Не существует достоверных данных, пытали ли Зорге или нет до того, как он согласился во всем признаться. Известно, что он столкнулся с непрерывными допросами во время первых дней своего пребывания в тюрьме Сугамо, продолжавшимися с раннего утра до позднего вечера. В отрывке из показаний Йосикавы в комиссии по антиамериканской деятельности подчеркивается тот факт, что такие допросы были сами по себе тяжким испытанием. (Воспоминания относятся к ситуации, сложившейся незадолго до того, как Зорге сломался.)
«Где-то часа в четыре мой коллега, прокурор Тамазава и полицейский пошли узнать, выдержит ли его здоровье продолжение допроса».
И все же, оставляя в стороне все самооправдательные заявления Йосикавы, инспектора Охаси и других, общее мнение тех в Японии, кто изучал дело или был близок к членам группы, склоняется к тому, что Зорге не подвергался физическим пыткам. В подобных случаях истина иногда имела обыкновение всплывать после войны, после освобождения политических заключенных, когда люди привыкали говорить свободно[124].
Из-за неожиданной серьезности дела Йосикава присутствовал на многих, если не на всех допросах, проводившихся инспектором Охаси и полицией. Йосикава утверждает, что вначале ему и его коллегам пришлось искать ответы на три вопроса.
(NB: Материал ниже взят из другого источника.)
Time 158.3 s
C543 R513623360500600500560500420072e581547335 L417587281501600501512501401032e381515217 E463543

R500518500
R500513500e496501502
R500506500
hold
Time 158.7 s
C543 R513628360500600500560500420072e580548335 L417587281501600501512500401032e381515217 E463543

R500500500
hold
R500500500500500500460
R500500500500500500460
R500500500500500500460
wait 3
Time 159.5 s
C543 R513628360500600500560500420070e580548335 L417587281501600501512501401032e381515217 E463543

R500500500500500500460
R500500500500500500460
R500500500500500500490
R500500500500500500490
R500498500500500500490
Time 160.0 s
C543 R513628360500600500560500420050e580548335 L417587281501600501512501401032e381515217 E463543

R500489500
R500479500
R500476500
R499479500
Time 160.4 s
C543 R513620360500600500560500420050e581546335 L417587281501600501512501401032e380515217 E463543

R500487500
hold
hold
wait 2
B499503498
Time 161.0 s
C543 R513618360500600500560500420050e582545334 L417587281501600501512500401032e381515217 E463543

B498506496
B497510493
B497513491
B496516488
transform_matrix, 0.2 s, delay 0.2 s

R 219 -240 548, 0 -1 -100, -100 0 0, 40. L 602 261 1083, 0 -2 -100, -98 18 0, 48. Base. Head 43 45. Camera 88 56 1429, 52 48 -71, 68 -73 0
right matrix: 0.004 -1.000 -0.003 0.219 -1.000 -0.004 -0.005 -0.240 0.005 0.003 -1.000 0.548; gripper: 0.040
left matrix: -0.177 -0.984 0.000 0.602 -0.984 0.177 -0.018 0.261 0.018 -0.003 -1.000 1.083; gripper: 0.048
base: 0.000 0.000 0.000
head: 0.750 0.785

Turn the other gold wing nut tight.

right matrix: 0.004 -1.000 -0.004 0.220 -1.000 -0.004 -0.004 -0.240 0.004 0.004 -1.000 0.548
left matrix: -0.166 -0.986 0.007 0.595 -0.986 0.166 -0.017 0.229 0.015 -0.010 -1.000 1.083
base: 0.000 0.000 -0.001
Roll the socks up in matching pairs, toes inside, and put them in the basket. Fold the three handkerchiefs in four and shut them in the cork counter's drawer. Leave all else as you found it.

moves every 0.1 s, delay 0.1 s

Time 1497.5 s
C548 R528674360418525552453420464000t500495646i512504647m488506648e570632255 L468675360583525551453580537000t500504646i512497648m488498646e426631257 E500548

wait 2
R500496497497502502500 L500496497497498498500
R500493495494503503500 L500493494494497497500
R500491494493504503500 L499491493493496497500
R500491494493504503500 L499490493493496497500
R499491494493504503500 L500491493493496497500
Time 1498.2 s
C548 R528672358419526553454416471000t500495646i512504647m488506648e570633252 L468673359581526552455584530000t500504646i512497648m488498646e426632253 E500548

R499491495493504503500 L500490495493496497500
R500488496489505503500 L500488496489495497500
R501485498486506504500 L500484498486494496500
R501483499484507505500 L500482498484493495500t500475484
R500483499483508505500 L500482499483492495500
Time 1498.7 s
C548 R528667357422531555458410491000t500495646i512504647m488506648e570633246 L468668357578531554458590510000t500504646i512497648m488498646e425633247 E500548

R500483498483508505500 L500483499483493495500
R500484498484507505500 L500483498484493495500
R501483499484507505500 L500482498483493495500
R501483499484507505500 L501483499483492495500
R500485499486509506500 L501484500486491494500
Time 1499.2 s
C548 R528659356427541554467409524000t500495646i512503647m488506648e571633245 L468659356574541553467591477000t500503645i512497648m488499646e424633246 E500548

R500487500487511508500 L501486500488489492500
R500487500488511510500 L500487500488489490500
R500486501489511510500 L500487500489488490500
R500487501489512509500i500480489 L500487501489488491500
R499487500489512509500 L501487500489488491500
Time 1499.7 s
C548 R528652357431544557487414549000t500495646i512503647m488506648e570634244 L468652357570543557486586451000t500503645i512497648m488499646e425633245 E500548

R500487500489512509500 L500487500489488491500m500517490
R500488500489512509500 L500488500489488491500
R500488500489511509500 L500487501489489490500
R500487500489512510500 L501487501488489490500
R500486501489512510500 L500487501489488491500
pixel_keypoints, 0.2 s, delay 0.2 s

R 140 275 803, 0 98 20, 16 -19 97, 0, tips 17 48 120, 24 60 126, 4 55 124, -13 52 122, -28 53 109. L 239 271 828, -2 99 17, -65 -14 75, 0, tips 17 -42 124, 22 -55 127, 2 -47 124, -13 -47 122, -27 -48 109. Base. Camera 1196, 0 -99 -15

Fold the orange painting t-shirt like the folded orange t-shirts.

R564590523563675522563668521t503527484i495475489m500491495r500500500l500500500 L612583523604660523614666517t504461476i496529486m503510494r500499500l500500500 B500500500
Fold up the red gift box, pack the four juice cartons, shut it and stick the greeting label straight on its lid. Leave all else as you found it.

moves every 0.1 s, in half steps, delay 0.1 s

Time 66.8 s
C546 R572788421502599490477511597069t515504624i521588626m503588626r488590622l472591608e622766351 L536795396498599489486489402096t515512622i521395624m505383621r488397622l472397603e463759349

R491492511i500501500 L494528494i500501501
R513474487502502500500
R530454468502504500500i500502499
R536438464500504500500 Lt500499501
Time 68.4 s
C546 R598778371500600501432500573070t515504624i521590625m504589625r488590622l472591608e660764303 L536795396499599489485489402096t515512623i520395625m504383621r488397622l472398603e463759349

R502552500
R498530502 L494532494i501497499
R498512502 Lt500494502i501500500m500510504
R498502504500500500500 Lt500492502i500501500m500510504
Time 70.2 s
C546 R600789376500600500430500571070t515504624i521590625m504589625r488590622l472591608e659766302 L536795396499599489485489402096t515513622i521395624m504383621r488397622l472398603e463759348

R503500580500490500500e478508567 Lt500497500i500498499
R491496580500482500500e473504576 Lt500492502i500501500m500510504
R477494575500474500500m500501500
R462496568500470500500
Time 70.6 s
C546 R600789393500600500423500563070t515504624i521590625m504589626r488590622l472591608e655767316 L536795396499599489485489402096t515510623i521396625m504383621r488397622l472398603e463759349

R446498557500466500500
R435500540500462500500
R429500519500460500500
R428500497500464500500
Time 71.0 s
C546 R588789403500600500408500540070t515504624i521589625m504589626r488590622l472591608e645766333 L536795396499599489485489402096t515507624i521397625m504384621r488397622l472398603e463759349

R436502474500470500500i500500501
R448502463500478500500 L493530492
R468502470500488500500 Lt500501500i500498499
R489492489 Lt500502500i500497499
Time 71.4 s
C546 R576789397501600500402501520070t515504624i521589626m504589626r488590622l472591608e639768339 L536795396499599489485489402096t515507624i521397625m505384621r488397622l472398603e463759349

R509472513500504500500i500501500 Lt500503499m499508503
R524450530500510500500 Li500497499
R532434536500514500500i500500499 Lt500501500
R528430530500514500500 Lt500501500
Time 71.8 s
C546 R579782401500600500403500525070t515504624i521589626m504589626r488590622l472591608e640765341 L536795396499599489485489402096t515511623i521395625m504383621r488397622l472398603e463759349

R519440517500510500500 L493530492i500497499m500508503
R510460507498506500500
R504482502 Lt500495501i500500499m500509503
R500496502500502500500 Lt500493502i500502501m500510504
Был ли Зорге действительно германским шпионом (как он утверждал), который использовал коммунистические связи в Японии? Был ли он двойным агентом, работавшим как на Москву, так и на Берлин? Или он, притворяясь наци, шпионил только для Москвы?
Как только в результате драматического признания
Зорге в том, что он действительно коммунистический шпион, ответы на эти вопросы были получены, Йосикава и полиция прояснили для себя и другие основные вопросы. Был ли Зорге лишь коммунистическим шпионом, или же он работал и на Рузвельта? А будучи коммунистическим шпионом, работал ли он на 4-е Управление Красной Армии или же только на Коминтерн?
Первый пункт был скорее всего выяснен без особых трудностей, хотя инстинктивное подозрение могло заставить полицию довольно долго колебаться, прежде чем окончательно решить, что Зорге работал только на Россию. Второй из главных вопросов оказался более сложным. К этому времени Клаузен уже дал показания, что он был послан в Японию 4-м Управлением Красной Армии. Но, очевидно, Вукелич сообщил следователям, что Зорге работал на Коминтерн. А в своих ответах полиции, равно как и прокурорам, Зорге умышленно затуманивал этот вопрос. Как он вынужден был признать позднее на заседаниях предварительного суда, он был «намеренно неточен» в письменном признании, которое он представил Йосикаве.
В действительности Зорге всячески затушевывал роль 4-го Управления, насколько это касалось его дела, заявляя, что его связи с ним были чисто техническими и организационными — как если бы Управление было не больше, чем промежуточная контора для докладов, предназначенных руководству Коминтерна и Коммунистической партии Советского Союза. Похоже, что следователи и сами не возражали против некоторой неопределенности термина «московский Центр» при описании организации, руководившей деятельностью Зорге. До допросов на предварительном суде, когда он мог воспользоваться некоторыми советами защитника, Зорге не признавал, что всю информацию он отправлял в 4-е Управление — единственную организацию, с которой он был связан.